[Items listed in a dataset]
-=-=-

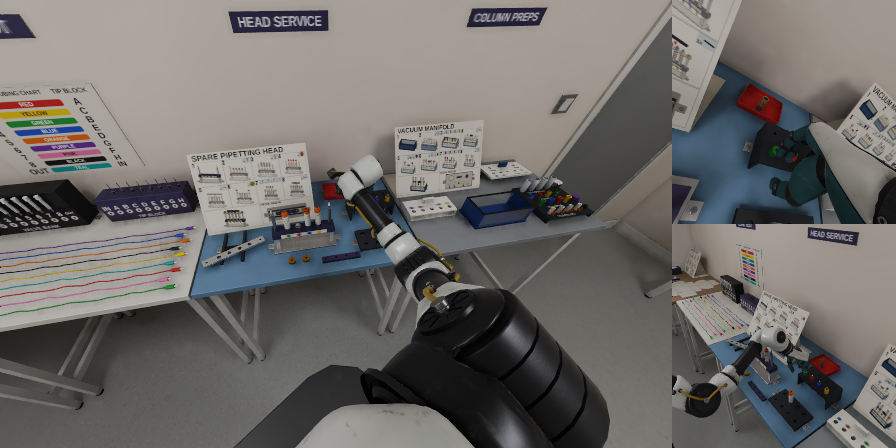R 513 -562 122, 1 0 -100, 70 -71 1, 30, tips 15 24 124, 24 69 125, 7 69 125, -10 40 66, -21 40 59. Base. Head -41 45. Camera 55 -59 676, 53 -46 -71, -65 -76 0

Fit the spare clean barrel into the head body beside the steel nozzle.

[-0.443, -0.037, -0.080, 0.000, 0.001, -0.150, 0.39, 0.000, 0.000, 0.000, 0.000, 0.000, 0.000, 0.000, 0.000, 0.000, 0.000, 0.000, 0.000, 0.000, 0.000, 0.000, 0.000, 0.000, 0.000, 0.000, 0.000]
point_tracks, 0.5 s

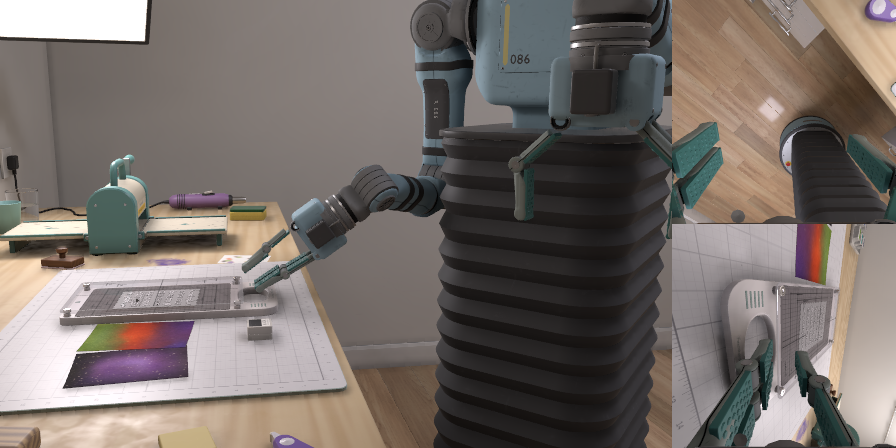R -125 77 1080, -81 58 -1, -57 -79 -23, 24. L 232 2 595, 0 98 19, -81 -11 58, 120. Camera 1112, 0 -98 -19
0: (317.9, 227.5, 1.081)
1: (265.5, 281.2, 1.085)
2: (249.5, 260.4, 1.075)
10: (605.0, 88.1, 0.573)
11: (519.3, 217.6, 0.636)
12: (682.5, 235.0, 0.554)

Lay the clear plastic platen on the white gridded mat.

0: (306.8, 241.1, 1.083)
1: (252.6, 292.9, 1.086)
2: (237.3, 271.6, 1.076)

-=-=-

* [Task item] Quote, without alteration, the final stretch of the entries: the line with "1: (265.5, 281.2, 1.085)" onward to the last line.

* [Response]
1: (265.5, 281.2, 1.085)
2: (249.5, 260.4, 1.075)
10: (605.0, 88.1, 0.573)
11: (519.3, 217.6, 0.636)
12: (682.5, 235.0, 0.554)

Lay the clear plastic platen on the white gridded mat.

0: (306.8, 241.1, 1.083)
1: (252.6, 292.9, 1.086)
2: (237.3, 271.6, 1.076)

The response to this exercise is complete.